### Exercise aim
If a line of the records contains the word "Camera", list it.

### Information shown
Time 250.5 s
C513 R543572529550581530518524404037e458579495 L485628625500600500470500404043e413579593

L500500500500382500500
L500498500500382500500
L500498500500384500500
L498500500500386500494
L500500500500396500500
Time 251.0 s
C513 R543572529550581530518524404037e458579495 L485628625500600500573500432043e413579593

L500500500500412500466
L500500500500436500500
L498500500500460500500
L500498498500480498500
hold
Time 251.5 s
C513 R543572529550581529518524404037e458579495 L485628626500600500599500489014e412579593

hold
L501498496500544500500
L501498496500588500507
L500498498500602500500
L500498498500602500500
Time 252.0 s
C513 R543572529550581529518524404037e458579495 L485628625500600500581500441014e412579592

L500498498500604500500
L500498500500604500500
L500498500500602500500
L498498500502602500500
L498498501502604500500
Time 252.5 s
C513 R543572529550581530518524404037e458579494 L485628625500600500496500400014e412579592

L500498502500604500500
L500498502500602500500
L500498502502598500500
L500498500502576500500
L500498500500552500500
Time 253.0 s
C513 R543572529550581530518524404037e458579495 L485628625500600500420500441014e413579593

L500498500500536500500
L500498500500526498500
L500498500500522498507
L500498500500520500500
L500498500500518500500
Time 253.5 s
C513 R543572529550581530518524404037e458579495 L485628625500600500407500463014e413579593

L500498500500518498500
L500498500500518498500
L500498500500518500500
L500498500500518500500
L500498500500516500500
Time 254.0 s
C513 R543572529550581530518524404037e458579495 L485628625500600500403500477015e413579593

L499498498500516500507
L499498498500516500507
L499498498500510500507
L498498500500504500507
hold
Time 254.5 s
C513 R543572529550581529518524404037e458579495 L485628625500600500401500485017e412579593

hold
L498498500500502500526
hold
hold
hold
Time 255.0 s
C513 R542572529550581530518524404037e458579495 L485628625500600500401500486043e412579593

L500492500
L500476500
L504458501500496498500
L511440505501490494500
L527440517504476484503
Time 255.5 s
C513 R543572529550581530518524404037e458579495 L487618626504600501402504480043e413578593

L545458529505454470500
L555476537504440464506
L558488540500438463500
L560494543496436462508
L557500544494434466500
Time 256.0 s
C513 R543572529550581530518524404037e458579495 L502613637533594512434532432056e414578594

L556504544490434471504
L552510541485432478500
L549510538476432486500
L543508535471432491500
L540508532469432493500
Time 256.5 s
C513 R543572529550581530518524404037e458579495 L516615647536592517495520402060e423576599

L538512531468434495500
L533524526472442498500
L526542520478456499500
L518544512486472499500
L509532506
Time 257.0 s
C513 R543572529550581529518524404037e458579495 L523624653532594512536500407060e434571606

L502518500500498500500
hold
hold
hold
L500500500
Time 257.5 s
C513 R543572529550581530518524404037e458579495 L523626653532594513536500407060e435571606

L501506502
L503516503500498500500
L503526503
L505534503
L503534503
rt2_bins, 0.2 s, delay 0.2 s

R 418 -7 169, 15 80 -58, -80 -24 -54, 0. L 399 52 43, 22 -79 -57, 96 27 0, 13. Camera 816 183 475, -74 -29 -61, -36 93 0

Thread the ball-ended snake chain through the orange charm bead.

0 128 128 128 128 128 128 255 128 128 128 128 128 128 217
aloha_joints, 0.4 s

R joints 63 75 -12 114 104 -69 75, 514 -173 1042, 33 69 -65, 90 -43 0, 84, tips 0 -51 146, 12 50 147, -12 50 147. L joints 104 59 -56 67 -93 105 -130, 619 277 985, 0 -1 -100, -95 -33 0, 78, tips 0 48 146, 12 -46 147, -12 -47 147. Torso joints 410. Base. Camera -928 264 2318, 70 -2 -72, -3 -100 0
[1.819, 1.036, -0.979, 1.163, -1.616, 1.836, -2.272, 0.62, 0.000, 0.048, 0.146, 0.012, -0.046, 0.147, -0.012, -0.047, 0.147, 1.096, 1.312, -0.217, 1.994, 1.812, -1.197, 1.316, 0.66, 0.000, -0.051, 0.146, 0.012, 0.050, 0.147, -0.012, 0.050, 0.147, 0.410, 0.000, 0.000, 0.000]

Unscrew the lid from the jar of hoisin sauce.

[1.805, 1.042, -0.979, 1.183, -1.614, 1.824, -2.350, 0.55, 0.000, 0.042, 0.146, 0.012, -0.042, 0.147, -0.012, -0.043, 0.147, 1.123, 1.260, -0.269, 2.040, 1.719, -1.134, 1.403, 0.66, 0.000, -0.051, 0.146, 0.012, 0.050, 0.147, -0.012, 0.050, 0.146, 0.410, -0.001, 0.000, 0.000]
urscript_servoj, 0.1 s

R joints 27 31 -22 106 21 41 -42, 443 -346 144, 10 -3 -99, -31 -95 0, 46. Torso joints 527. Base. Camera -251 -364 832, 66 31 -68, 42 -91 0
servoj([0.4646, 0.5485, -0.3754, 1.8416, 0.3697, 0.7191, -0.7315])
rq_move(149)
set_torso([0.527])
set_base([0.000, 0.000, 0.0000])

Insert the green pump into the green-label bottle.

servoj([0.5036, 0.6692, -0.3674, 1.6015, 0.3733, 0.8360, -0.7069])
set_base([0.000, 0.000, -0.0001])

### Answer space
R 418 -7 169, 15 80 -58, -80 -24 -54, 0. L 399 52 43, 22 -79 -57, 96 27 0, 13. Camera 816 183 475, -74 -29 -61, -36 93 0
R joints 63 75 -12 114 104 -69 75, 514 -173 1042, 33 69 -65, 90 -43 0, 84, tips 0 -51 146, 12 50 147, -12 50 147. L joints 104 59 -56 67 -93 105 -130, 619 277 985, 0 -1 -100, -95 -33 0, 78, tips 0 48 146, 12 -46 147, -12 -47 147. Torso joints 410. Base. Camera -928 264 2318, 70 -2 -72, -3 -100 0
R joints 27 31 -22 106 21 41 -42, 443 -346 144, 10 -3 -99, -31 -95 0, 46. Torso joints 527. Base. Camera -251 -364 832, 66 31 -68, 42 -91 0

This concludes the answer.